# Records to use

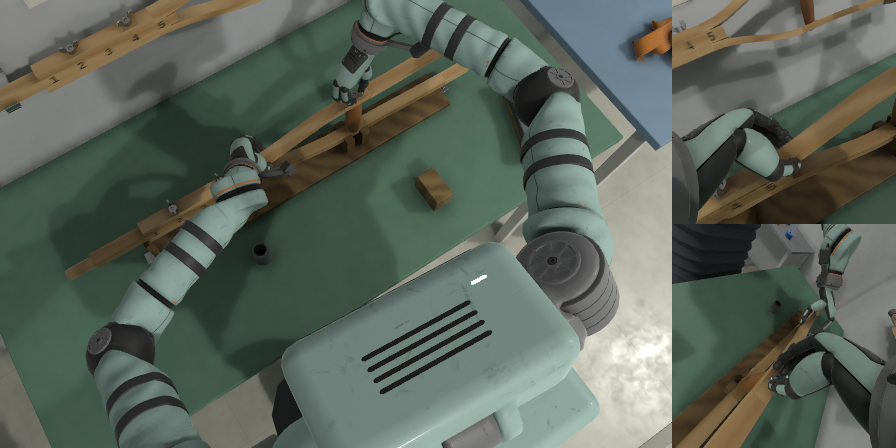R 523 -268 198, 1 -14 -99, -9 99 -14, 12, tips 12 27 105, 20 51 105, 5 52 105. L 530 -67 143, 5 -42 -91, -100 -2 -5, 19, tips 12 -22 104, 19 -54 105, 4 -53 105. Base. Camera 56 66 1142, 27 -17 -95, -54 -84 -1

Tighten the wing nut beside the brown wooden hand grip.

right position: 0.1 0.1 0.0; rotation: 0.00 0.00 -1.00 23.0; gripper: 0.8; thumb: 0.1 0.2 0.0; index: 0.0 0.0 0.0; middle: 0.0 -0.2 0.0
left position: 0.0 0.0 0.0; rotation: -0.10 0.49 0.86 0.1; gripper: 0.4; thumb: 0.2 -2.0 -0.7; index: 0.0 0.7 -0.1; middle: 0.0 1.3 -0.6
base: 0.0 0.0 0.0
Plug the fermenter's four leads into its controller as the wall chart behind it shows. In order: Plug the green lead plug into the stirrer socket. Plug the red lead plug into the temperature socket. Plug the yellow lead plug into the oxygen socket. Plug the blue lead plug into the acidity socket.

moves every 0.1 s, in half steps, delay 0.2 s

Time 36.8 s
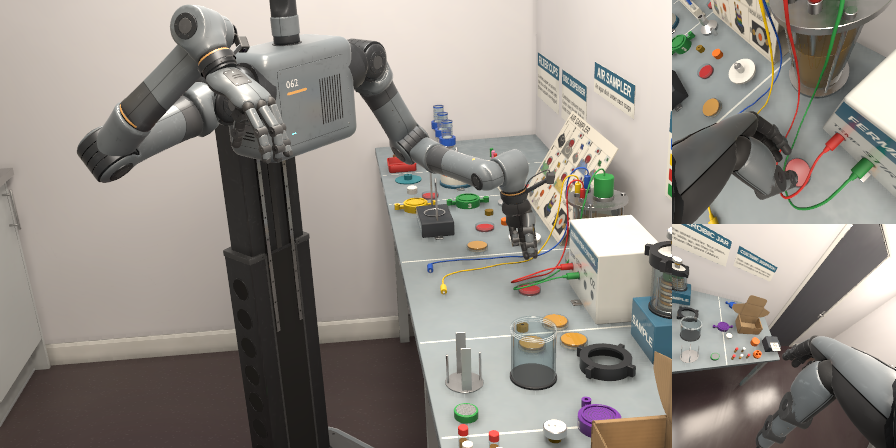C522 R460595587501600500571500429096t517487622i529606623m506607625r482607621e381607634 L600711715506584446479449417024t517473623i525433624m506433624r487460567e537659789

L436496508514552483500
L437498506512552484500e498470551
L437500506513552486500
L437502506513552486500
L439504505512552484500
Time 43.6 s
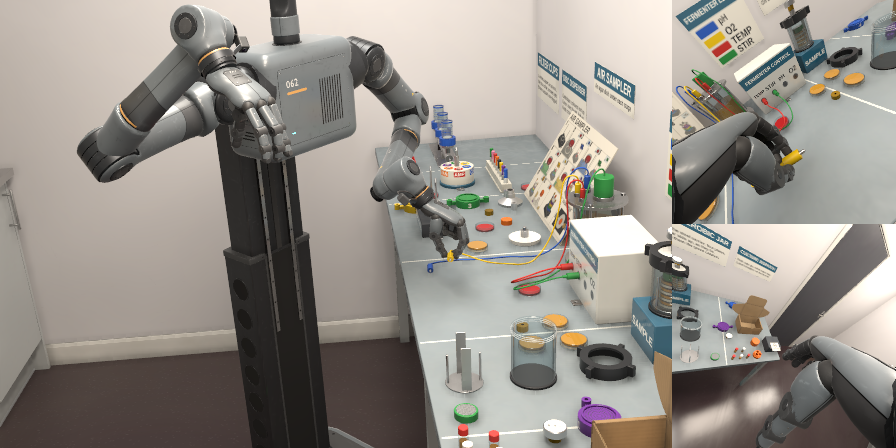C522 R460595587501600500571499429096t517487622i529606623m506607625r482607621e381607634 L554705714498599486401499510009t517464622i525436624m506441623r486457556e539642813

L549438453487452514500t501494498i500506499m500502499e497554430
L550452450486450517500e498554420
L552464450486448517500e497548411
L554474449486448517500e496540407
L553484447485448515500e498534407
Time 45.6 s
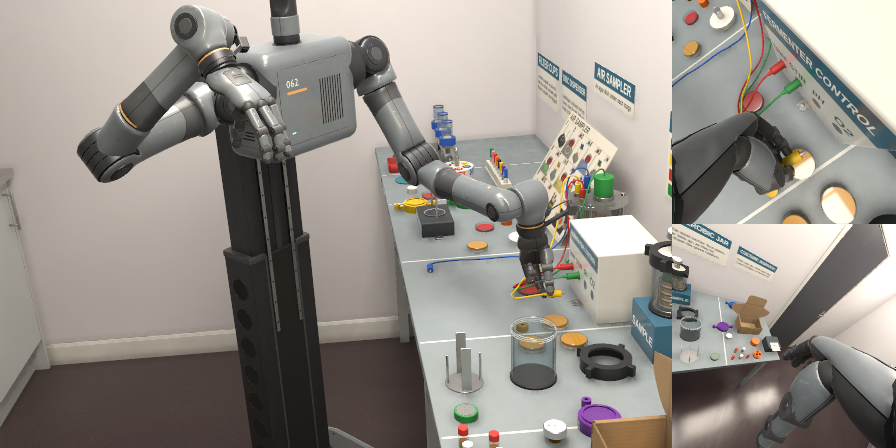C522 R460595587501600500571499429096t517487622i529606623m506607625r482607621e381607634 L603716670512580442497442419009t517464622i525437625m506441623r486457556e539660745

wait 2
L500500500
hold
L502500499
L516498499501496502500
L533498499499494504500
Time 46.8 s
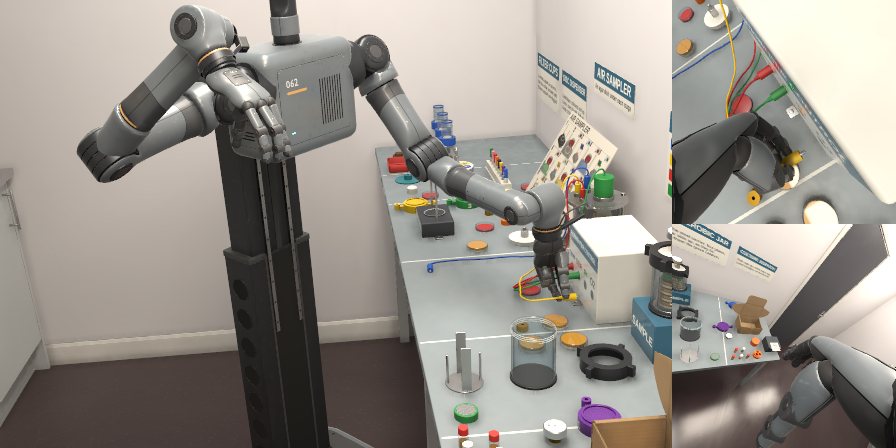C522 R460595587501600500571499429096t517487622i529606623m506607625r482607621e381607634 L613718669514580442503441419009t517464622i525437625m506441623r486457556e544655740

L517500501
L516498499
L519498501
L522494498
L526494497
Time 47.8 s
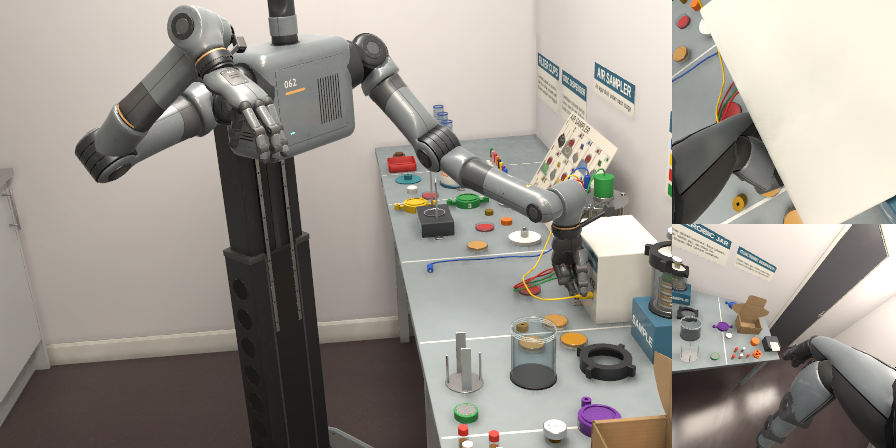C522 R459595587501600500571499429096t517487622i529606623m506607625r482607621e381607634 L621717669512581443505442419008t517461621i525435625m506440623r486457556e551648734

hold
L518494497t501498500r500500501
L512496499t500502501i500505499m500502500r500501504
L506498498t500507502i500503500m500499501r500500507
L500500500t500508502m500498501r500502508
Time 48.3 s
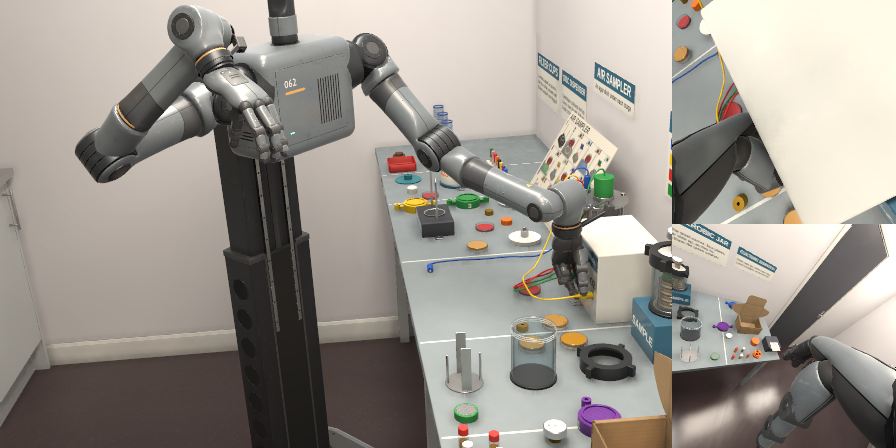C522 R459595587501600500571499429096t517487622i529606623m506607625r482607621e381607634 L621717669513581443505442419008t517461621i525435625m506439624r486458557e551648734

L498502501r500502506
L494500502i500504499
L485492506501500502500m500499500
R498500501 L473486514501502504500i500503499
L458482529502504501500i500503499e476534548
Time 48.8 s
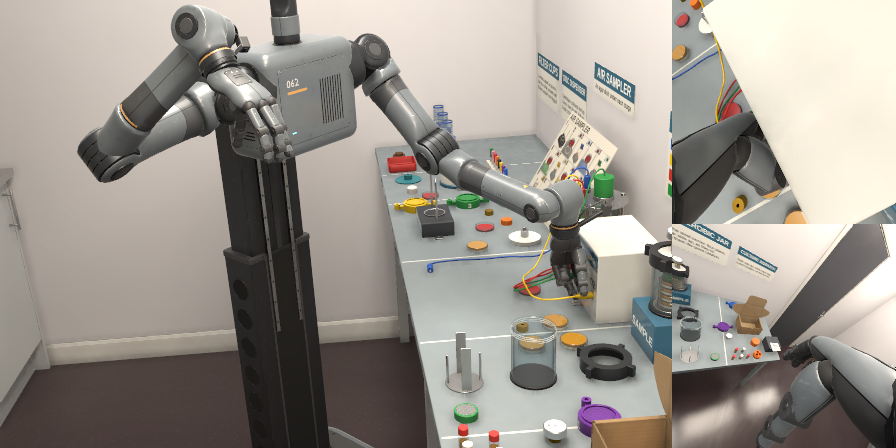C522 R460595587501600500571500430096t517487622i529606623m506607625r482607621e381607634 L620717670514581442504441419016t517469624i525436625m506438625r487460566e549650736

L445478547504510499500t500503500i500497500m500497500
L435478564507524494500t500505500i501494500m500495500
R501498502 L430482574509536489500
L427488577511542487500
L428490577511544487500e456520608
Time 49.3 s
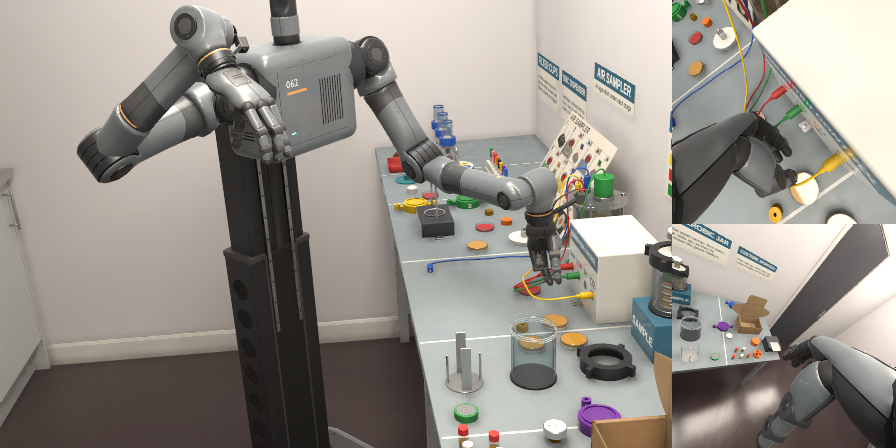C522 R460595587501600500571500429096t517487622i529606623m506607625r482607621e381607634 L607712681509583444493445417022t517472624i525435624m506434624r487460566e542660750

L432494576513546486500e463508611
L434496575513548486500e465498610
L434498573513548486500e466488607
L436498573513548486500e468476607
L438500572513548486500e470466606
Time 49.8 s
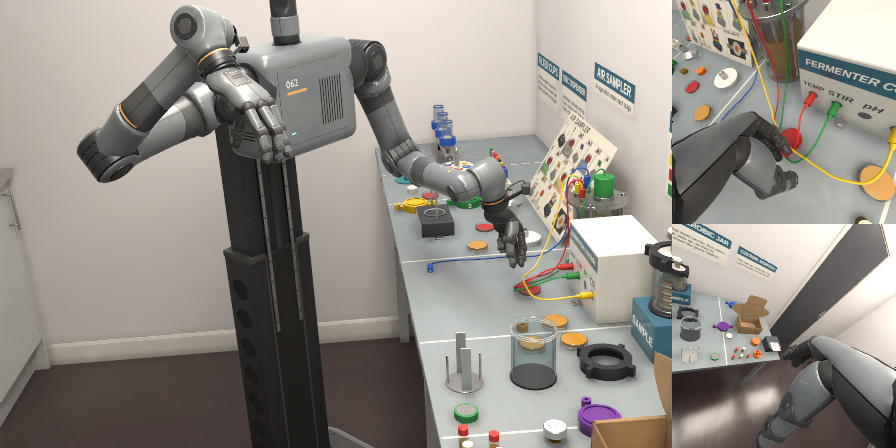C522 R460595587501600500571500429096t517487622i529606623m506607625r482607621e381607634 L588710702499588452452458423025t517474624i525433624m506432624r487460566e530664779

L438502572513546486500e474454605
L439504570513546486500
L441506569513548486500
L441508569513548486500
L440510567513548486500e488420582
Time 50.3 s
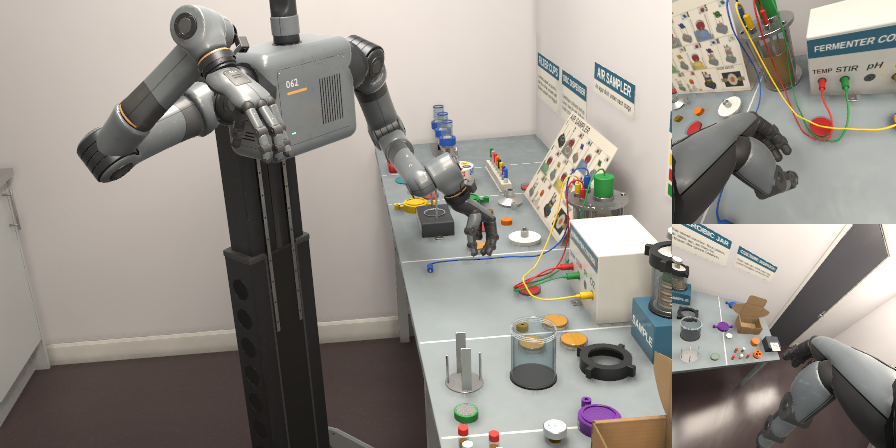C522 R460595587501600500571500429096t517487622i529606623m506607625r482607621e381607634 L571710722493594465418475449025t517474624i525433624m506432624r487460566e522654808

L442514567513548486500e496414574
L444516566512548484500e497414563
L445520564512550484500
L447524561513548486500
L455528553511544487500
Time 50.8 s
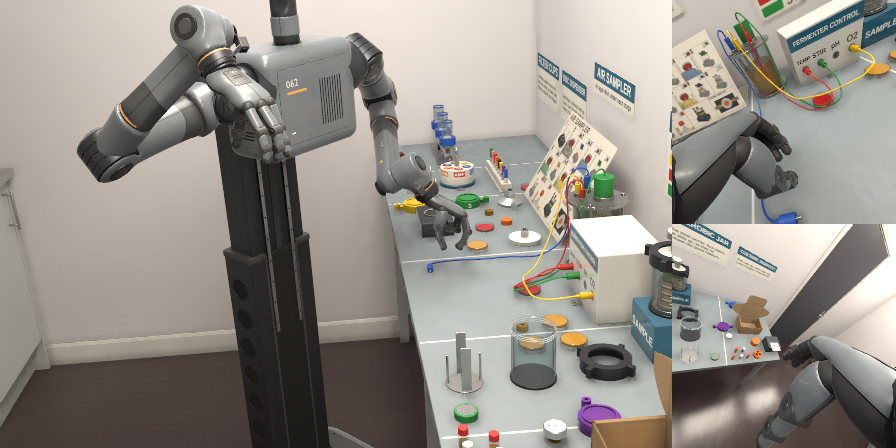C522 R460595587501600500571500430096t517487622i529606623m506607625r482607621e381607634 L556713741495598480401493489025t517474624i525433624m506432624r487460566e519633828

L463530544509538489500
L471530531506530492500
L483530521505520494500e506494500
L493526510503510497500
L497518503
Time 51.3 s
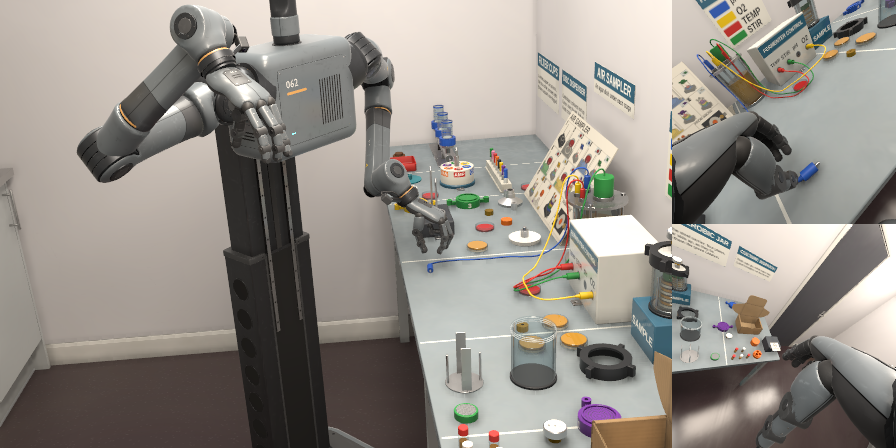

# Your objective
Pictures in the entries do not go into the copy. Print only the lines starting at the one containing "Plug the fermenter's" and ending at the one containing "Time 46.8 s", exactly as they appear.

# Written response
Plug the fermenter's four leads into its controller as the wall chart behind it shows. In order: Plug the green lead plug into the stirrer socket. Plug the red lead plug into the temperature socket. Plug the yellow lead plug into the oxygen socket. Plug the blue lead plug into the acidity socket.

moves every 0.1 s, in half steps, delay 0.2 s

Time 36.8 s
C522 R460595587501600500571500429096t517487622i529606623m506607625r482607621e381607634 L600711715506584446479449417024t517473623i525433624m506433624r487460567e537659789

L436496508514552483500
L437498506512552484500e498470551
L437500506513552486500
L437502506513552486500
L439504505512552484500
Time 43.6 s
C522 R460595587501600500571499429096t517487622i529606623m506607625r482607621e381607634 L554705714498599486401499510009t517464622i525436624m506441623r486457556e539642813

L549438453487452514500t501494498i500506499m500502499e497554430
L550452450486450517500e498554420
L552464450486448517500e497548411
L554474449486448517500e496540407
L553484447485448515500e498534407
Time 45.6 s
C522 R460595587501600500571499429096t517487622i529606623m506607625r482607621e381607634 L603716670512580442497442419009t517464622i525437625m506441623r486457556e539660745

wait 2
L500500500
hold
L502500499
L516498499501496502500
L533498499499494504500
Time 46.8 s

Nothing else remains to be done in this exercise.